The story behind South Kingstown restaurant Jayd Bun starts with love.
Now married with a baby daughter, Annie and Joe Parisi met by chance seven years ago while each was on vacation in Las Vegas. At the time, he was working as a dealer at Foxwoods and she was a tour guide in Beijing. Soon after, Annie followed her heart and moved from her native China to Connecticut to be with Joe.
But there was one problem. Annie soon started feeling homesick, and she especially missed the food. “My husband suggested we go to a Chinese restaurant to make me feel better,” Annie says. “I opened up the menu and got really confused. What is pupu platter? I’ve never seen this dish in China.”
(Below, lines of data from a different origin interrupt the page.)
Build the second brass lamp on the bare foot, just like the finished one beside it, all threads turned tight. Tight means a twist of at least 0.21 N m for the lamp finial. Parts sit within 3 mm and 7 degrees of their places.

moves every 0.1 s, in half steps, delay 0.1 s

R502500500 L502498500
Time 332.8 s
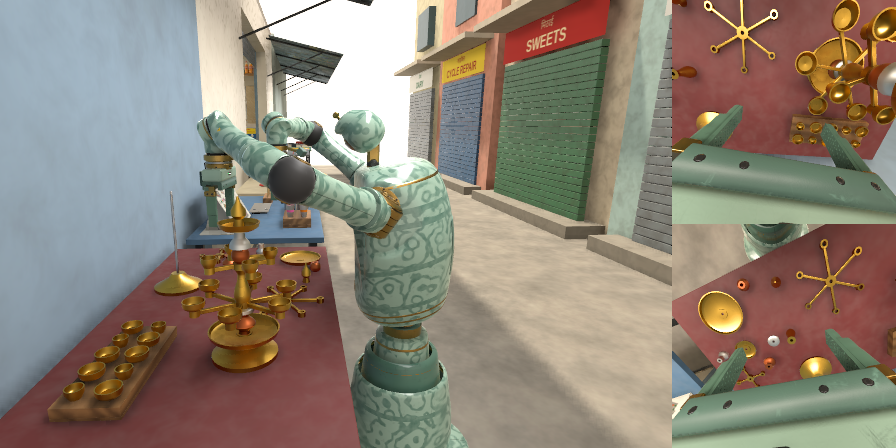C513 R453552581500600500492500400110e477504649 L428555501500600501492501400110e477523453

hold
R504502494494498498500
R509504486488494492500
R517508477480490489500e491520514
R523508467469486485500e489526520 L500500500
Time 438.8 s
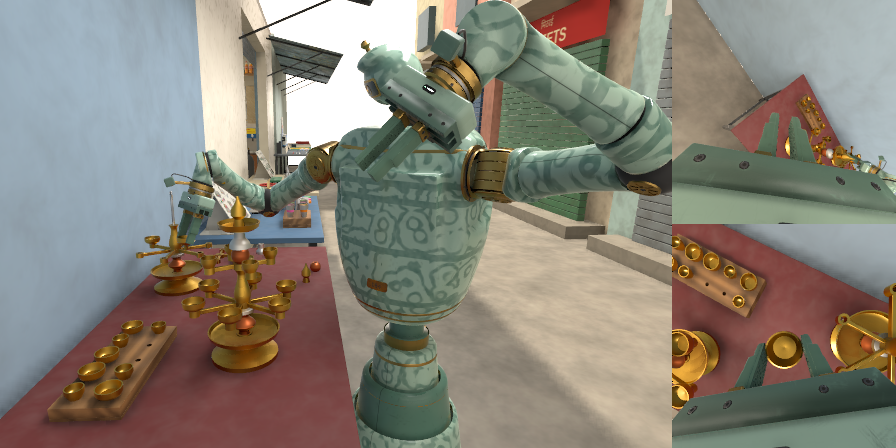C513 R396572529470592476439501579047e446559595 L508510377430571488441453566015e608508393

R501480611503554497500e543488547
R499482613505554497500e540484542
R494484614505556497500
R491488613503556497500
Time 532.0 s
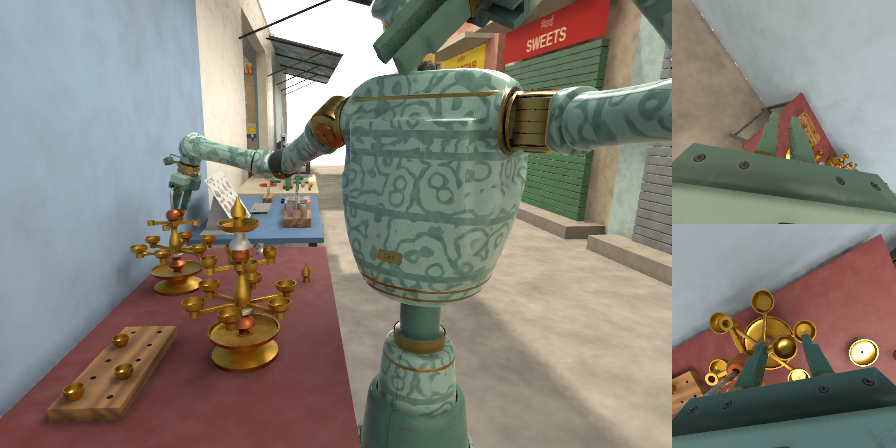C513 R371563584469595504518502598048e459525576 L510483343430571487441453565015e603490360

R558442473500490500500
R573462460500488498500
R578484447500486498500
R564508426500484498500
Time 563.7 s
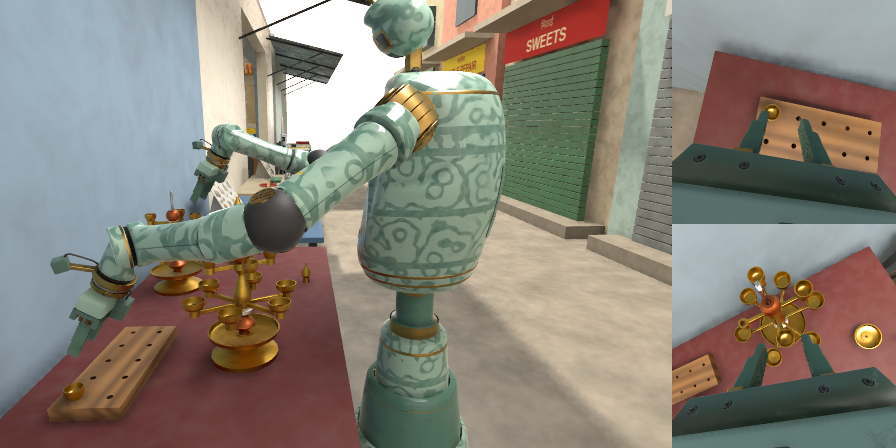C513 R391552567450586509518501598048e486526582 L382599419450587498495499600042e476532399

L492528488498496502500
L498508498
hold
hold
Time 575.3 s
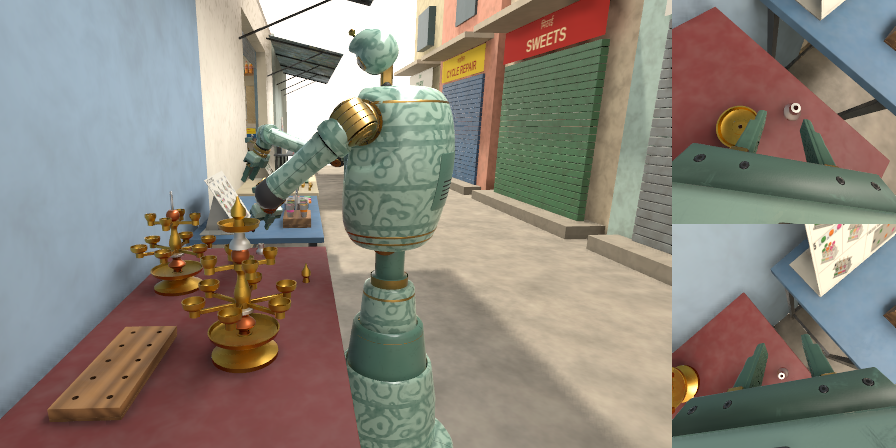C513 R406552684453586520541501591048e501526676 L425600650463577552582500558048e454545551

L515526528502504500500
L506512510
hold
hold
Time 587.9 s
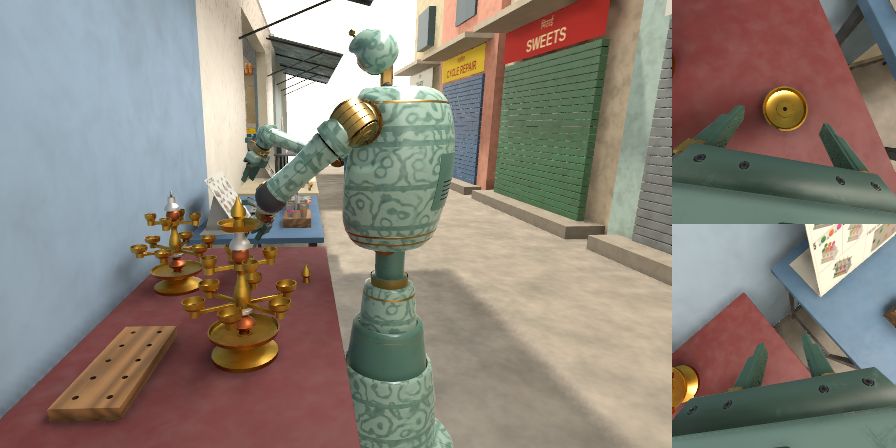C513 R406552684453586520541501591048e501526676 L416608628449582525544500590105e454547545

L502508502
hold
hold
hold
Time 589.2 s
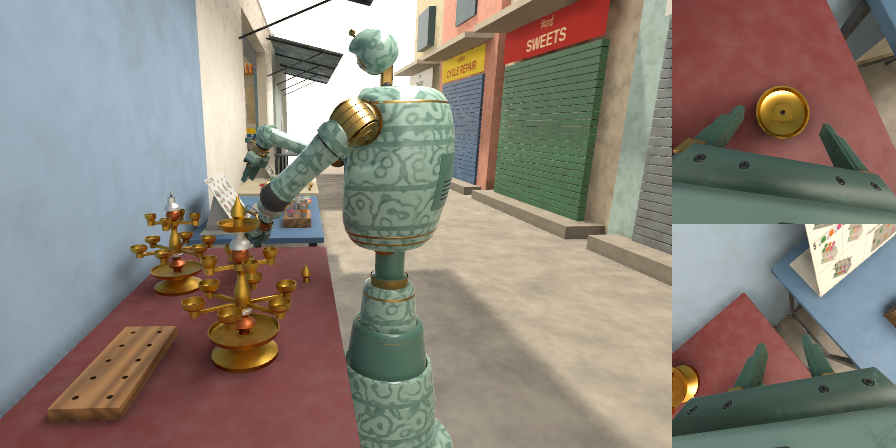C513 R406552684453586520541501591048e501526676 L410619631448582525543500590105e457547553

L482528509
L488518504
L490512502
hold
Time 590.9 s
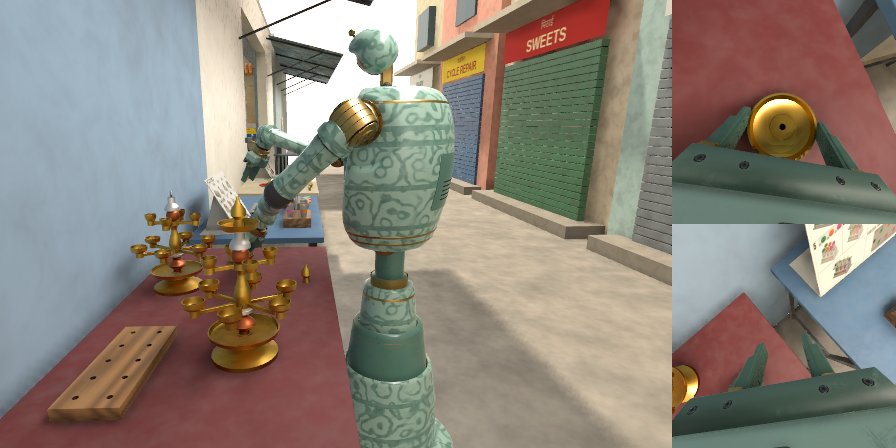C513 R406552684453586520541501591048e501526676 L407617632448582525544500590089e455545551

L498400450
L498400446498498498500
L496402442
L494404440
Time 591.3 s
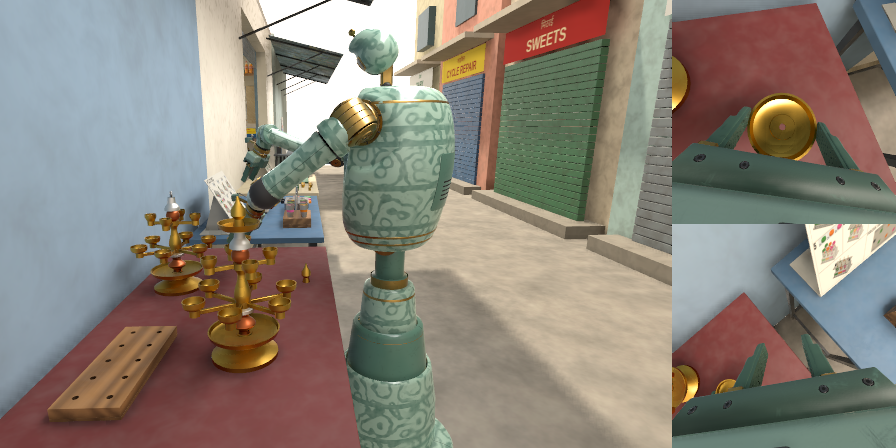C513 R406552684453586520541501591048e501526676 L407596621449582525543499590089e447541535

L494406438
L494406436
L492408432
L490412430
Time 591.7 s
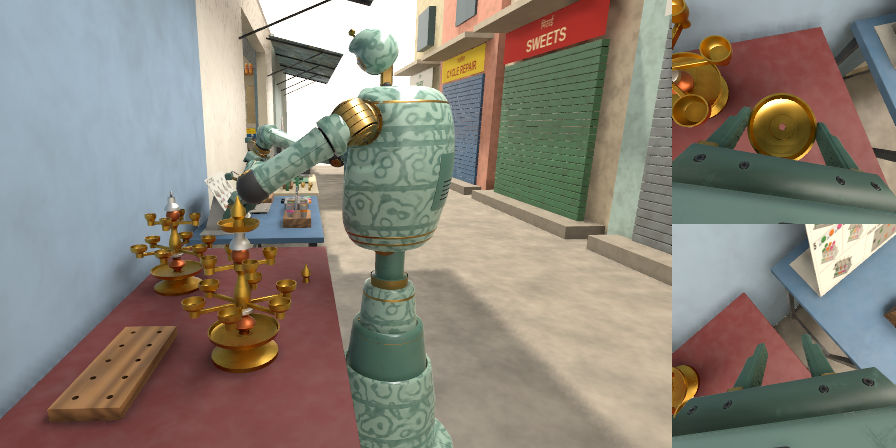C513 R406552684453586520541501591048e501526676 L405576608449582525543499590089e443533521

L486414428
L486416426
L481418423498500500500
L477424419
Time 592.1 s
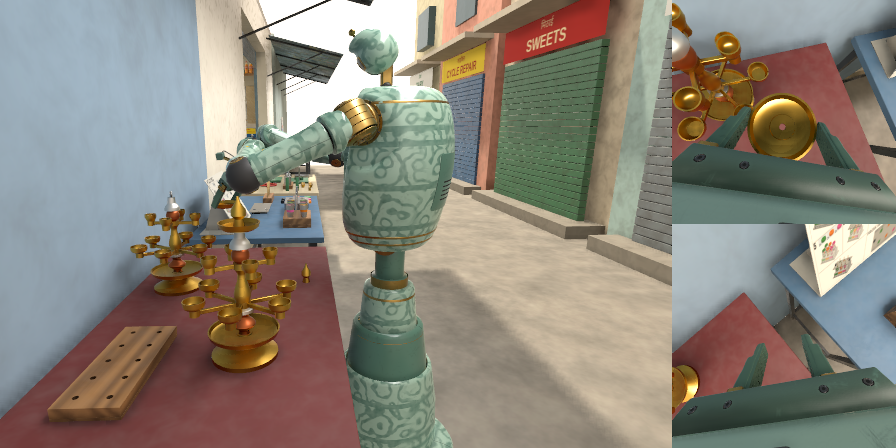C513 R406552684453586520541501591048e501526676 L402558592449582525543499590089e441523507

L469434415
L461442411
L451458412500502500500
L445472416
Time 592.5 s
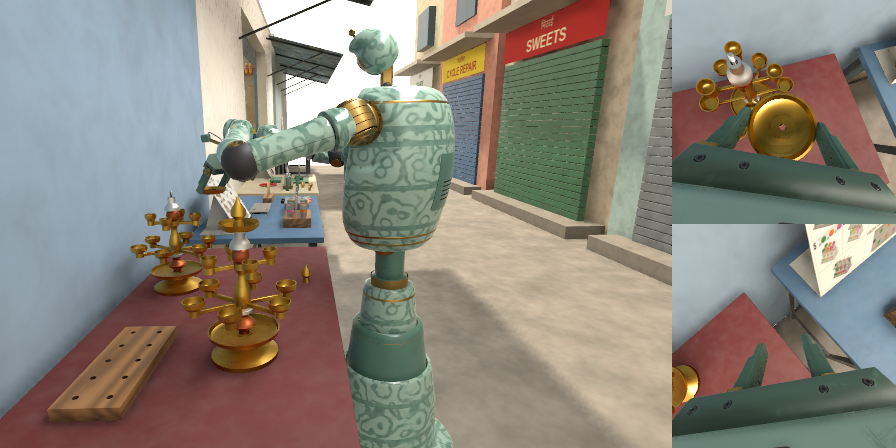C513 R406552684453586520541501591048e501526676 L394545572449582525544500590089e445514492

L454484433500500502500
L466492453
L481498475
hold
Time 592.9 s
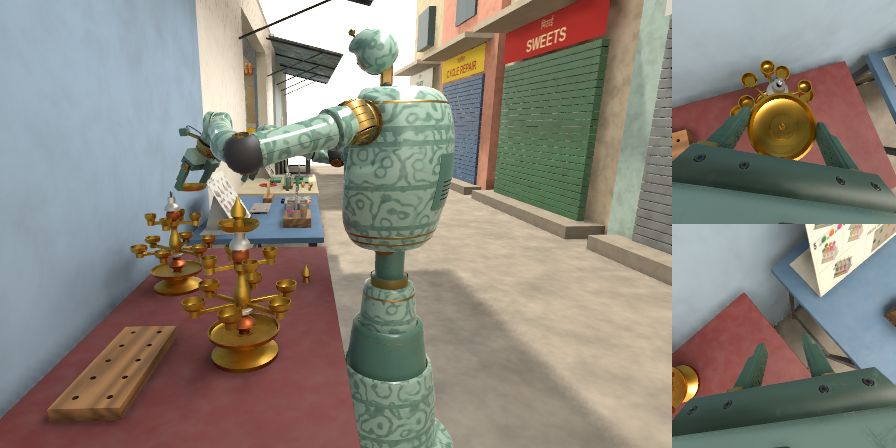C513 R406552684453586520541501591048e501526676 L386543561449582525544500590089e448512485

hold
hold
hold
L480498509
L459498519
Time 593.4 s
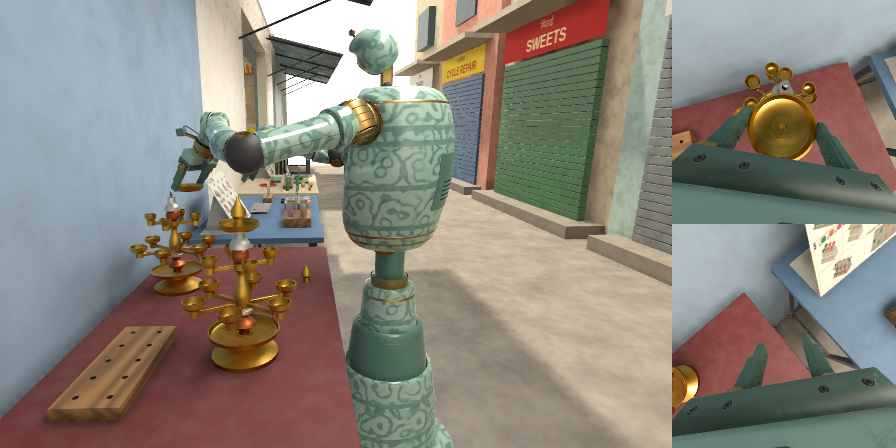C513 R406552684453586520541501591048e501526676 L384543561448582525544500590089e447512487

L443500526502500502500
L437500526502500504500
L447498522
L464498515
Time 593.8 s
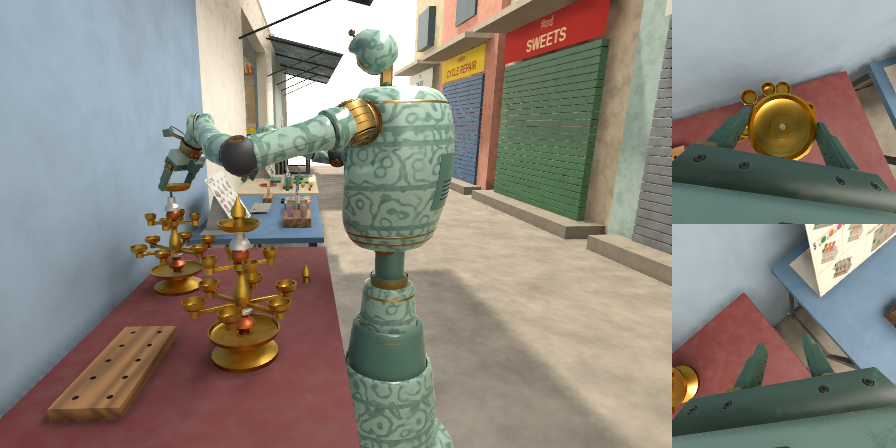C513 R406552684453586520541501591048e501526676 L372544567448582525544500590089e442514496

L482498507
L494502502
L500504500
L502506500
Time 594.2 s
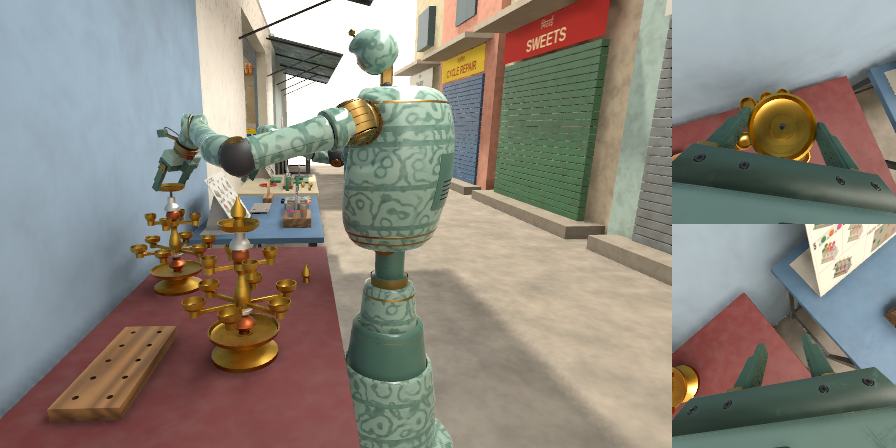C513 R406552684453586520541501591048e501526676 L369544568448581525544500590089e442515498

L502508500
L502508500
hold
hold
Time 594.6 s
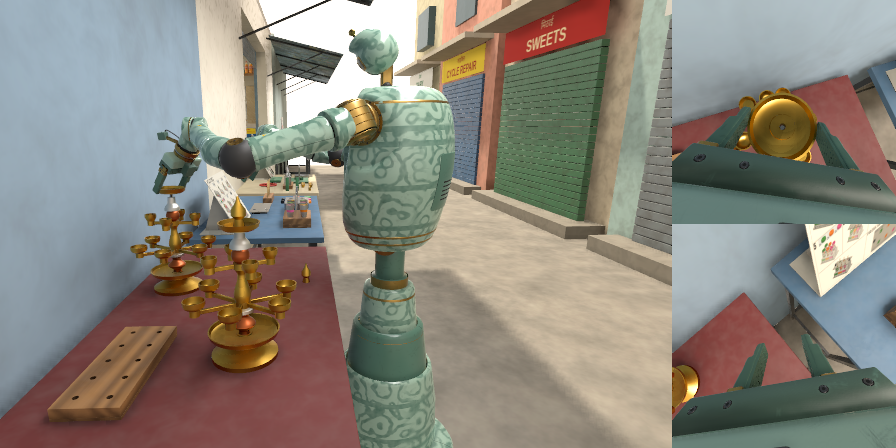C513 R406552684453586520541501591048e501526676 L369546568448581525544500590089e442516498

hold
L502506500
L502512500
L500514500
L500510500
No matter how good it was, Americanized Chinese food just didn’t taste like home, Annie says. Eventually, her craving for traditional Chinese cuisine inspired the couple to start experimenting in the kitchen to recreate the dishes she loved. She spent years perfecting recipes at home, and at one point traveled back to China to study cooking for a few months.
“Her food was so good I kept inviting our friends over the house to try it,” Joe says. “So then I started thinking, why don’t we open up a small spot.”
Jayd Bun was born in late 2019. The menu is inspired by the home cooking and street food Annie grew up eating in Tianjin, which is about a two-hour drive south of Beijing. Annie makes all of the restaurant’s dishes, including noodles and buns, from scratch on a daily basis. Joe also assists with cooking, often doing prep work and making house sauces.
With each dish made to order by the two of them, they emphasize that their offerings – currently available as take-out only at the South Kingstown base – are not fast food. Customers are encouraged to order an hour or more ahead. “We only make a certain amount a day, so when it’s gone, it’s gone,” Joe says.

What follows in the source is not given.